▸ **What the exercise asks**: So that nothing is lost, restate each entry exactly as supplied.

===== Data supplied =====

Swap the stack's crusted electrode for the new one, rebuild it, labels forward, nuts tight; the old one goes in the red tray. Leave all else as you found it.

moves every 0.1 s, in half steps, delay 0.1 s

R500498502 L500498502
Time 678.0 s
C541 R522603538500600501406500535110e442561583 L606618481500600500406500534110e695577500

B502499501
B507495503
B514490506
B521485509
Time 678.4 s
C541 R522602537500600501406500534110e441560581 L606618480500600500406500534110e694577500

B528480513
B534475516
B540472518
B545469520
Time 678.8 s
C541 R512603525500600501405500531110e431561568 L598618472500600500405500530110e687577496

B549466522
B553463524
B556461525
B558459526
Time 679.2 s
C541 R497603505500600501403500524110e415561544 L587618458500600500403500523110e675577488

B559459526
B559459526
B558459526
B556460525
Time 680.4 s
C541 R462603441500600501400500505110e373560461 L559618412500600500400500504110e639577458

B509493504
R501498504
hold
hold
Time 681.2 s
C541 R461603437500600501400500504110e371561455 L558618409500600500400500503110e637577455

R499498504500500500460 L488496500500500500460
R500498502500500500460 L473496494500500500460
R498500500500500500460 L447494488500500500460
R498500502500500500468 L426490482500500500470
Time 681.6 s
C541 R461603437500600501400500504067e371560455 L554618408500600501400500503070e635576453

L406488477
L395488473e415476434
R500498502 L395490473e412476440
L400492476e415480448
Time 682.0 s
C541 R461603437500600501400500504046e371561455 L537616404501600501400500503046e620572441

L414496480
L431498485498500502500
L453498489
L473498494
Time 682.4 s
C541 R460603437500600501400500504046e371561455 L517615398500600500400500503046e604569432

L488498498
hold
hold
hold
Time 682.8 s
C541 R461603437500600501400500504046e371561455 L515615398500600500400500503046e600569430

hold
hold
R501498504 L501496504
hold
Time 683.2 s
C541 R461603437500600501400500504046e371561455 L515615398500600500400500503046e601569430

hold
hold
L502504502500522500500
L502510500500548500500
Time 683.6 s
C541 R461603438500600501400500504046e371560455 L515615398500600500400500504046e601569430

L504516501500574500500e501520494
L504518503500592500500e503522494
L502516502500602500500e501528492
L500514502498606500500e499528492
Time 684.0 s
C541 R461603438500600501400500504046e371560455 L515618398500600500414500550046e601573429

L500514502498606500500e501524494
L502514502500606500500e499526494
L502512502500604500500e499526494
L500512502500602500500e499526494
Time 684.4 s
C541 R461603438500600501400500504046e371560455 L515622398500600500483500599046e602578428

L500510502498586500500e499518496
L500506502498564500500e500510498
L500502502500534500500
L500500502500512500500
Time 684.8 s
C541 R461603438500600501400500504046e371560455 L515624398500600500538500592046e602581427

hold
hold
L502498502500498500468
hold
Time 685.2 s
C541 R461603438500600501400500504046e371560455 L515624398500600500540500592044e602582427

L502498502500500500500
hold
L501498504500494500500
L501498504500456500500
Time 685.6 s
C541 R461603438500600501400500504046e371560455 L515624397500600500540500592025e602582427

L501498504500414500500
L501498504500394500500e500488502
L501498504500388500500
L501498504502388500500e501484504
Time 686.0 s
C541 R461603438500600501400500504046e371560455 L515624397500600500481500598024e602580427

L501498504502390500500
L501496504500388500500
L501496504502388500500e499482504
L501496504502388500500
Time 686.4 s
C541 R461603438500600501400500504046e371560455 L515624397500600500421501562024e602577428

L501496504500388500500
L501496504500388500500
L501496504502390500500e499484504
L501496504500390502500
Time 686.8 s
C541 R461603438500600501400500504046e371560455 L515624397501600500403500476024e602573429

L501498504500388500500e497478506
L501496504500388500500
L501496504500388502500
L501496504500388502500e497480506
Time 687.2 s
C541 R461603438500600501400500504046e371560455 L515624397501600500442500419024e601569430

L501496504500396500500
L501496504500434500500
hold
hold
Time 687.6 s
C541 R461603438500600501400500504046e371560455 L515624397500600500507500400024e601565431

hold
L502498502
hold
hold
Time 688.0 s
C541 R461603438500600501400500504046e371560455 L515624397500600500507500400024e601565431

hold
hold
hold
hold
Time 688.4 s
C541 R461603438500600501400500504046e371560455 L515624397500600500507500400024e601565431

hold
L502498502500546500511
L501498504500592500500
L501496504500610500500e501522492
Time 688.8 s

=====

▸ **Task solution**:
Swap the stack's crusted electrode for the new one, rebuild it, labels forward, nuts tight; the old one goes in the red tray. Leave all else as you found it.

moves every 0.1 s, in half steps, delay 0.1 s

R500498502 L500498502
Time 678.0 s
C541 R522603538500600501406500535110e442561583 L606618481500600500406500534110e695577500

B502499501
B507495503
B514490506
B521485509
Time 678.4 s
C541 R522602537500600501406500534110e441560581 L606618480500600500406500534110e694577500

B528480513
B534475516
B540472518
B545469520
Time 678.8 s
C541 R512603525500600501405500531110e431561568 L598618472500600500405500530110e687577496

B549466522
B553463524
B556461525
B558459526
Time 679.2 s
C541 R497603505500600501403500524110e415561544 L587618458500600500403500523110e675577488

B559459526
B559459526
B558459526
B556460525
Time 680.4 s
C541 R462603441500600501400500505110e373560461 L559618412500600500400500504110e639577458

B509493504
R501498504
hold
hold
Time 681.2 s
C541 R461603437500600501400500504110e371561455 L558618409500600500400500503110e637577455

R499498504500500500460 L488496500500500500460
R500498502500500500460 L473496494500500500460
R498500500500500500460 L447494488500500500460
R498500502500500500468 L426490482500500500470
Time 681.6 s
C541 R461603437500600501400500504067e371560455 L554618408500600501400500503070e635576453

L406488477
L395488473e415476434
R500498502 L395490473e412476440
L400492476e415480448
Time 682.0 s
C541 R461603437500600501400500504046e371561455 L537616404501600501400500503046e620572441

L414496480
L431498485498500502500
L453498489
L473498494
Time 682.4 s
C541 R460603437500600501400500504046e371561455 L517615398500600500400500503046e604569432

L488498498
hold
hold
hold
Time 682.8 s
C541 R461603437500600501400500504046e371561455 L515615398500600500400500503046e600569430

hold
hold
R501498504 L501496504
hold
Time 683.2 s
C541 R461603437500600501400500504046e371561455 L515615398500600500400500503046e601569430

hold
hold
L502504502500522500500
L502510500500548500500
Time 683.6 s
C541 R461603438500600501400500504046e371560455 L515615398500600500400500504046e601569430

L504516501500574500500e501520494
L504518503500592500500e503522494
L502516502500602500500e501528492
L500514502498606500500e499528492
Time 684.0 s
C541 R461603438500600501400500504046e371560455 L515618398500600500414500550046e601573429

L500514502498606500500e501524494
L502514502500606500500e499526494
L502512502500604500500e499526494
L500512502500602500500e499526494
Time 684.4 s
C541 R461603438500600501400500504046e371560455 L515622398500600500483500599046e602578428

L500510502498586500500e499518496
L500506502498564500500e500510498
L500502502500534500500
L500500502500512500500
Time 684.8 s
C541 R461603438500600501400500504046e371560455 L515624398500600500538500592046e602581427

hold
hold
L502498502500498500468
hold
Time 685.2 s
C541 R461603438500600501400500504046e371560455 L515624398500600500540500592044e602582427

L502498502500500500500
hold
L501498504500494500500
L501498504500456500500
Time 685.6 s
C541 R461603438500600501400500504046e371560455 L515624397500600500540500592025e602582427

L501498504500414500500
L501498504500394500500e500488502
L501498504500388500500
L501498504502388500500e501484504
Time 686.0 s
C541 R461603438500600501400500504046e371560455 L515624397500600500481500598024e602580427

L501498504502390500500
L501496504500388500500
L501496504502388500500e499482504
L501496504502388500500
Time 686.4 s
C541 R461603438500600501400500504046e371560455 L515624397500600500421501562024e602577428

L501496504500388500500
L501496504500388500500
L501496504502390500500e499484504
L501496504500390502500
Time 686.8 s
C541 R461603438500600501400500504046e371560455 L515624397501600500403500476024e602573429

L501498504500388500500e497478506
L501496504500388500500
L501496504500388502500
L501496504500388502500e497480506
Time 687.2 s
C541 R461603438500600501400500504046e371560455 L515624397501600500442500419024e601569430

L501496504500396500500
L501496504500434500500
hold
hold
Time 687.6 s
C541 R461603438500600501400500504046e371560455 L515624397500600500507500400024e601565431

hold
L502498502
hold
hold
Time 688.0 s
C541 R461603438500600501400500504046e371560455 L515624397500600500507500400024e601565431

hold
hold
hold
hold
Time 688.4 s
C541 R461603438500600501400500504046e371560455 L515624397500600500507500400024e601565431

hold
L502498502500546500511
L501498504500592500500
L501496504500610500500e501522492
Time 688.8 s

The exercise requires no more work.